The second tier of the English football competition kicks off on Saturday with 19 teams aiming for a return to the top flight, writes Richard Jolly.
Premier League on the minds of all English Championship sides
The juxtaposition was merely one of many remarkable examples of ignominious failure. A group of players whose former employers included Real Madrid, Inter Milan, Chelsea, Arsenal, Tottenham Hotspur, Liverpool and both Manchester clubs were expelled from the elite and condemned to join Barnsley, Bournemouth, Doncaster and Yeovil.
And so, after a nightmare season, a rude awakening in the English Championship begins on Saturday for Queens Park Rangers. After the delusions of grandeur, the grim reality.
Yet Saturday's opponents, Sheffield Wednesday, are both a club with a more glorious history and one in a similar boat: if the Premier League represents the pinnacle for the Championship clubs, 19 of them have reached it only to be turned back.
Rangers return to the second tier with £48 million (Dh266.6m) of parachute payments, spread over four years, to cushion the landing. If it sounds an extravagant amount, the chances are that they will make another sizeable loss. Given their lavish spending, they may challenge the unofficial record for the biggest wage bill in the Championship, set by Newcastle United's 2009/10 team. QPR must hope they get value for money.
The prize Crystal Palace secured when they won May's play-off final against Watford had an estimated worth of £120m.

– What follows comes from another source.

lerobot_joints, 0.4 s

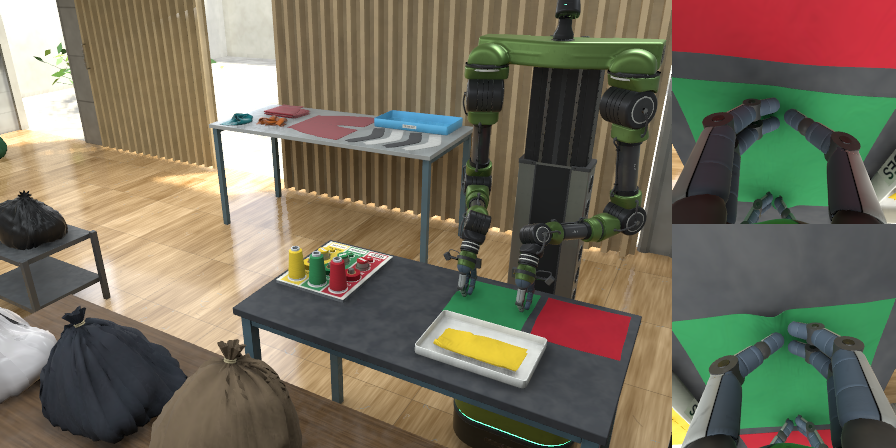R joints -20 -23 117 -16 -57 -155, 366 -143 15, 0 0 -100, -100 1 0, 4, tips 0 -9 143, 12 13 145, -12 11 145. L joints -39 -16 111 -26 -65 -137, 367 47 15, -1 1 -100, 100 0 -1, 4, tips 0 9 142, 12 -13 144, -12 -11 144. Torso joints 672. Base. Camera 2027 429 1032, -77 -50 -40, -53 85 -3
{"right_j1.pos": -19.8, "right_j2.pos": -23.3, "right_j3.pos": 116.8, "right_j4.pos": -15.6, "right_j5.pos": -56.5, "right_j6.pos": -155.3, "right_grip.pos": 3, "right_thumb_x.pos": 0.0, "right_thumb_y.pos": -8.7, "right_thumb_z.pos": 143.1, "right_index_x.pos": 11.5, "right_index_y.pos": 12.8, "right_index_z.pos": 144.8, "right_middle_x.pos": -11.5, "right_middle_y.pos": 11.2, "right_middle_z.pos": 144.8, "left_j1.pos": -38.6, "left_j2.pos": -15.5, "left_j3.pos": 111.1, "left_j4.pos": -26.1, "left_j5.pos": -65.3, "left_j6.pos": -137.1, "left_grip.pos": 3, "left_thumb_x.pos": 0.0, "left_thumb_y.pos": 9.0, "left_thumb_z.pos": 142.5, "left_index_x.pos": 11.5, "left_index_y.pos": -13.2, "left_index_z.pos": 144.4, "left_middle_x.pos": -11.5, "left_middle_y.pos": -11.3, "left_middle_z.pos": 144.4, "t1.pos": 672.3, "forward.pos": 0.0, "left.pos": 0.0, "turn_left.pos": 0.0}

Promotion has never been more profitable, a reason why the Championship is so competitive. The majority of clubs kick off believing a play-off place is at least feasible, and given the succession of outsiders who have gone up in recent seasons - Palace and Hull City last year, Norwich City in 2011, Blackpool in 2010, Burnley in 2009 - who can blame them?
Yet the burden of expectation rests squarely on QPR's shoulders. They have taken a familiar approach of trying to buy their way to success; after a £5m bid for Celtic's Gary Hooper failed, they made the Burnley striker Charlie Austin the division's biggest summer signing.

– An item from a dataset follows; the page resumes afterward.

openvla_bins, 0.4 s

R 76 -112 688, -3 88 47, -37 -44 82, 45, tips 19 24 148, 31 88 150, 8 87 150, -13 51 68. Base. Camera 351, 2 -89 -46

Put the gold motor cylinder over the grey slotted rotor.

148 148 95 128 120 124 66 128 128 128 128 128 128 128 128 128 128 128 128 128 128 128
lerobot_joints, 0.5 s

The other newcomers are Richard Dunne, Danny Simpson and Karl Henry, two of them former Championship champions, and Steve McClaren, a former England manager reduced to joining Harry Redknapp's coaching staff.
It wasn't the obvious way to prepare for a promotion bid, even if it did help deflect some of the blame, but it does pose the question of how he motivates them now. Djibril Cisse and Jose Bosingwa have been paid off, Park Ji-sung loaned out and Christopher Samba sold, but while Julio Cesar and Loic Remy are expected to go, most of the underachievers remain.

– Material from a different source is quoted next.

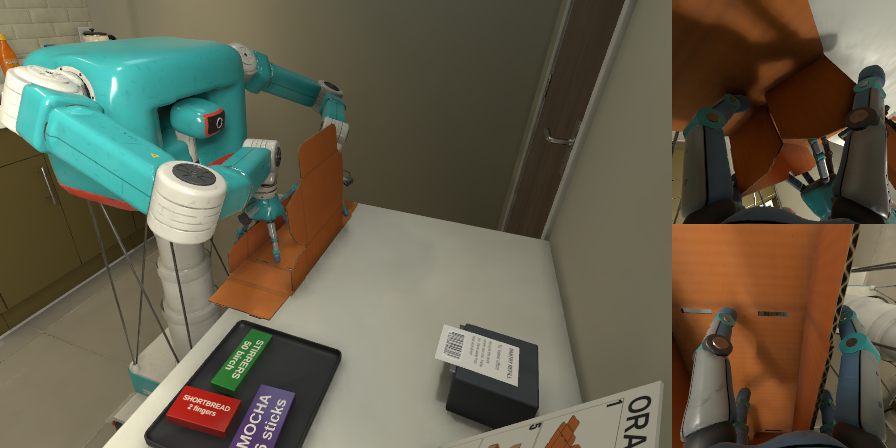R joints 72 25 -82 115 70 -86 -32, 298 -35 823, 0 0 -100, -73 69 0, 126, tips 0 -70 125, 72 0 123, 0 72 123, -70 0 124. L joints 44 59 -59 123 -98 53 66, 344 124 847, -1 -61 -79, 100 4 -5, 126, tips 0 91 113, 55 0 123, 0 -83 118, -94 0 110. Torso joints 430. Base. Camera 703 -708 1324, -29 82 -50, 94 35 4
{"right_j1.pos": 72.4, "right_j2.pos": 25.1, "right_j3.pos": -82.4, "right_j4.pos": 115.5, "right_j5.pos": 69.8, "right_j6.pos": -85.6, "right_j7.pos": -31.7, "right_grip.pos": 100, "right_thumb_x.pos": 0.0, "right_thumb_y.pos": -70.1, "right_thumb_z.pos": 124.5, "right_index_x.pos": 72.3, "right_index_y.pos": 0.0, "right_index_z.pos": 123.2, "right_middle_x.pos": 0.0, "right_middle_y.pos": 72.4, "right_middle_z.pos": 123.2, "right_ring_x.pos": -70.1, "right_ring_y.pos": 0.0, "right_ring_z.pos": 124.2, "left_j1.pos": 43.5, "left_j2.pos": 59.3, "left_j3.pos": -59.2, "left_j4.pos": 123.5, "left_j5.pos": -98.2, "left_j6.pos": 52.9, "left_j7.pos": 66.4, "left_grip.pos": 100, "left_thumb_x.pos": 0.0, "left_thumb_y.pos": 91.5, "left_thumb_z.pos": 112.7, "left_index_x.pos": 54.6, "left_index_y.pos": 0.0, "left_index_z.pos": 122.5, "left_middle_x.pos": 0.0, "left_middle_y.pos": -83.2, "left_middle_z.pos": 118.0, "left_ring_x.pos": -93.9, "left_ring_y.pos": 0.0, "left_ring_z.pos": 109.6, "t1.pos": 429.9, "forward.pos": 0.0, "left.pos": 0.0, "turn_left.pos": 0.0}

Continuity is a more encouraging theme for others cast aside from the Premier League. Reading retain the majority of the team who won the Championship two seasons ago and have a manager, in Nigel Adkins, who was promoted that year with Southampton. The element of intrigue is provided by their new left-sided partnership, Wayne Bridge and Royston Drenthe, both accustomed to more glamorous surroundings.
In contrast, it is all change at Wigan Athletic. The FA Cup winners lost manager Roberto Martinez, top scorer Arouna Kone and eight other players, with more to follow.
Enter Owen Coyle, charged with rehabilitating his own managerial career by steering them back to the Premier League, despite the complications of a Europa League campaign. The former Norwich captain Grant Holt has joined to lead the attack.
Coyle has also made eight other additions to a radically remodelled team, with Scott Carson, in goal the day McClaren's time with England unravelled, the most eye-catching.
If the initial focus is on the teams relegated from the Premier League, it is worth remembering that their immediate predecessors fared poorly.
Last season, Bolton Wanderers began slowly, Blackburn Rovers flirted with relegation and Wolves went down for a second successive year. The Championship tends to reward solid, consistent teams with ample experience of the second tier.
They offer reasons to back Nottingham Forest, Leicester City, Brighton & Hove Albion and Bolton.
Whoever the favourites, however, there is no doubt who the underdogs are. Yeovil Town were a non-league club a decade ago and their average gate last season barely topped 4,000.
They represent the antithesis of QPR.
As the Football League celebrates the 125th anniversary of its foundation, it can do so in the knowledge that polar opposites exist in a division of evenly matched sides. It all adds to the intrigue.